Rotational Components of the Sun's Mean Field

TL;DR

This study uses wavelet transforms to identify time-dependent rotational frequencies in the Sun's magnetic field, revealing complex patterns and flux emergence behaviors linked to the Sun's internal rotation and magnetic dynamics.

Contribution

It introduces wavelet analysis to detect and analyze the Sun's magnetic field rotation frequencies and their temporal variations, providing new insights into magnetic flux emergence and transport.

Findings

Detection of 26.5-30 day periodicities in magnetic field components.

Identification of wave phenomena caused by active region eruptions.

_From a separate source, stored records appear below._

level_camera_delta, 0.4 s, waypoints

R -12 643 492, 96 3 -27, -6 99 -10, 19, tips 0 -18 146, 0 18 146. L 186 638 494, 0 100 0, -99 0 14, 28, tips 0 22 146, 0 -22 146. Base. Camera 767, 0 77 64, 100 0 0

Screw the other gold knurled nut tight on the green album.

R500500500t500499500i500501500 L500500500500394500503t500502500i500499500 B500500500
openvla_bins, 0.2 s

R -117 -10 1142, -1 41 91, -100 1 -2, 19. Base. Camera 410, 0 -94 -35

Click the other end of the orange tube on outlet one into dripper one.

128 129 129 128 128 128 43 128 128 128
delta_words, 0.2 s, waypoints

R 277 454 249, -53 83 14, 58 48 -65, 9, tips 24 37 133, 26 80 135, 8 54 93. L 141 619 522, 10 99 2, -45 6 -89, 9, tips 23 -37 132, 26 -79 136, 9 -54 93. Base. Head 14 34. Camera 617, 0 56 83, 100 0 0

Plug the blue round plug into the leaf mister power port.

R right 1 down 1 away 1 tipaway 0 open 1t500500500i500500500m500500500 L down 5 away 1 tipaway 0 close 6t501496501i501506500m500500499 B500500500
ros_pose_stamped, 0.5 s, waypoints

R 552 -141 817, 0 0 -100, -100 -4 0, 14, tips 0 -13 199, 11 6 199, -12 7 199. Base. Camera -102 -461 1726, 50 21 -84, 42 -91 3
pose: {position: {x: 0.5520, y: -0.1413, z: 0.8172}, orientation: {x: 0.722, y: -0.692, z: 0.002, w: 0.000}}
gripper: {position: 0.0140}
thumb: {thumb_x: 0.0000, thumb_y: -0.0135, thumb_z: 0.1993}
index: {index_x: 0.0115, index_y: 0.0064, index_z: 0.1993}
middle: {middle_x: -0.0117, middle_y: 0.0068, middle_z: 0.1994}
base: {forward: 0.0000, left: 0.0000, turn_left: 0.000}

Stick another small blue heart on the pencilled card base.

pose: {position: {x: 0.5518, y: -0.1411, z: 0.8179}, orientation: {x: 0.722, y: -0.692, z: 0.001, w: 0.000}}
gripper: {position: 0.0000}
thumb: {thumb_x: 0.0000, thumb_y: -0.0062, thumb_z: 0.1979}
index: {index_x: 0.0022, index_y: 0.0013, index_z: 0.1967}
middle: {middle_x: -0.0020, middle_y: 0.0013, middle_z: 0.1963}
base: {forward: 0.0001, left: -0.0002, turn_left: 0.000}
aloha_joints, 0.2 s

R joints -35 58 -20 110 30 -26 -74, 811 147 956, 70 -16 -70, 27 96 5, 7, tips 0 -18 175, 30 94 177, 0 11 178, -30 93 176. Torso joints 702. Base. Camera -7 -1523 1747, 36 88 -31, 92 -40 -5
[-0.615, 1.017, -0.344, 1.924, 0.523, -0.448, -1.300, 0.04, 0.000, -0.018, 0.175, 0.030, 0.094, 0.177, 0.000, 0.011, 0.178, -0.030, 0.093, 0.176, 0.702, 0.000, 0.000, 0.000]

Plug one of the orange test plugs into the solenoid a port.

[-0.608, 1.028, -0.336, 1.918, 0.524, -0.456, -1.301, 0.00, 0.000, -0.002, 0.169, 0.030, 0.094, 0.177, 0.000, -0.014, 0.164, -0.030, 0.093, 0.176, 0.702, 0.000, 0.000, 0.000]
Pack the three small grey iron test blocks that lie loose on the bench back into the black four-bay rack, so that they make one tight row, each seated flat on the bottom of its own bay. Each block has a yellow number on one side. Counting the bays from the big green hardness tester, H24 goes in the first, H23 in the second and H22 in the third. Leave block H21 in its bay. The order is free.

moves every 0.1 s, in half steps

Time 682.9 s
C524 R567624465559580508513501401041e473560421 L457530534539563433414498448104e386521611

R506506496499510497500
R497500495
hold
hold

Correlation of flux emergence with specific rotation periods.

Abstract

This paper uses wavelet transforms to look for the rotational frequencies of the Sun's mean line-of-sight magnetic field. For a sufficiently high wavelet frequency, the spectra of the dipole, quadrupole, and hexapole field components each show a time-dependent fine structure with periods in the range of 26.5-30 days and their harmonics. These maps confirm that a large enhancement of 30-day power occurred in the dipole field during 1989-1990, as recorded previously using Fourier techniques (Sheeley 2022). Also, during some years the maps show power at 26.5 days (or its harmonics), that is clearly distinguishable from the 26.9-27.0 day rotation period at the Sun's equator. In at least one case, the 26.5-day period was a wave phenomenon caused by the systematic eruption of active regions at progressively more western locations in the Carrington coordinate system, as if the flux were emerging from a fixed longitude in a faster rotating subsurface layer. Based on previous studies of the mean field (Sheeley et al 1985, Sheeley & DeVore 1986, Sheeley 2022), I conclude that the enhanced wavelet patterns in this paper are regions where magnetic flux is emerging in configurations that strengthen the Sun's horizontal dipole, quadrupole, and hexapole fields, and (in the case of the more slowly rotating patterns) where this flux is being transported to mid-latitudes whose rotation periods are in the range 28-30 days.